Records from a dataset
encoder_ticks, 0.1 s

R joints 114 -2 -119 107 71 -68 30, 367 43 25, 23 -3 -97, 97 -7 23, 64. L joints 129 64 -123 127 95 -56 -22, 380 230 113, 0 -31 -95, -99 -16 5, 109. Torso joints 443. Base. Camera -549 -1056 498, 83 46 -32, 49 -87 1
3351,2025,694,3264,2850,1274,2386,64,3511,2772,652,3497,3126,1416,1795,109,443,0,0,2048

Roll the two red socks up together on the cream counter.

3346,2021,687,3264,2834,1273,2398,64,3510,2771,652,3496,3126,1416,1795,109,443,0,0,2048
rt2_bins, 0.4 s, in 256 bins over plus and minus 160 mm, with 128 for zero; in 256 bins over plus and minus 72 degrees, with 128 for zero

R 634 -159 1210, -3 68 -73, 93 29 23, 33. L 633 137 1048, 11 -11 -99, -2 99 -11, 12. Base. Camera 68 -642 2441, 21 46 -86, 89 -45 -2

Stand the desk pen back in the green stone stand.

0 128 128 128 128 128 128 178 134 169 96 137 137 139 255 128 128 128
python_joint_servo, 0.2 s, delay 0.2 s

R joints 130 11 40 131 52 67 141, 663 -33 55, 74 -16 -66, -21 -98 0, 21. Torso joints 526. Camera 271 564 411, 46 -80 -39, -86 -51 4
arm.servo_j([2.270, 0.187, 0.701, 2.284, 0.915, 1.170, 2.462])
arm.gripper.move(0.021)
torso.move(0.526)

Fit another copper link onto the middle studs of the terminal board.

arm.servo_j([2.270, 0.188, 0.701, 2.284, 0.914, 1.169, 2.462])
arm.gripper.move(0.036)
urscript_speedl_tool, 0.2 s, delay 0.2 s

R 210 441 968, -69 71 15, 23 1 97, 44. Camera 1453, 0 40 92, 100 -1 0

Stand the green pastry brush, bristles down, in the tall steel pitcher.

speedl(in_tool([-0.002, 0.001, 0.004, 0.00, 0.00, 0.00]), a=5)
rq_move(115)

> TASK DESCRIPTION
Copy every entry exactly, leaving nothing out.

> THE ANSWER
encoder_ticks, 0.1 s

R joints 114 -2 -119 107 71 -68 30, 367 43 25, 23 -3 -97, 97 -7 23, 64. L joints 129 64 -123 127 95 -56 -22, 380 230 113, 0 -31 -95, -99 -16 5, 109. Torso joints 443. Base. Camera -549 -1056 498, 83 46 -32, 49 -87 1
3351,2025,694,3264,2850,1274,2386,64,3511,2772,652,3497,3126,1416,1795,109,443,0,0,2048

Roll the two red socks up together on the cream counter.

3346,2021,687,3264,2834,1273,2398,64,3510,2771,652,3496,3126,1416,1795,109,443,0,0,2048
rt2_bins, 0.4 s, in 256 bins over plus and minus 160 mm, with 128 for zero; in 256 bins over plus and minus 72 degrees, with 128 for zero

R 634 -159 1210, -3 68 -73, 93 29 23, 33. L 633 137 1048, 11 -11 -99, -2 99 -11, 12. Base. Camera 68 -642 2441, 21 46 -86, 89 -45 -2

Stand the desk pen back in the green stone stand.

0 128 128 128 128 128 128 178 134 169 96 137 137 139 255 128 128 128
python_joint_servo, 0.2 s, delay 0.2 s

R joints 130 11 40 131 52 67 141, 663 -33 55, 74 -16 -66, -21 -98 0, 21. Torso joints 526. Camera 271 564 411, 46 -80 -39, -86 -51 4
arm.servo_j([2.270, 0.187, 0.701, 2.284, 0.915, 1.170, 2.462])
arm.gripper.move(0.021)
torso.move(0.526)

Fit another copper link onto the middle studs of the terminal board.

arm.servo_j([2.270, 0.188, 0.701, 2.284, 0.914, 1.169, 2.462])
arm.gripper.move(0.036)
urscript_speedl_tool, 0.2 s, delay 0.2 s

R 210 441 968, -69 71 15, 23 1 97, 44. Camera 1453, 0 40 92, 100 -1 0

Stand the green pastry brush, bristles down, in the tall steel pitcher.

speedl(in_tool([-0.002, 0.001, 0.004, 0.00, 0.00, 0.00]), a=5)
rq_move(115)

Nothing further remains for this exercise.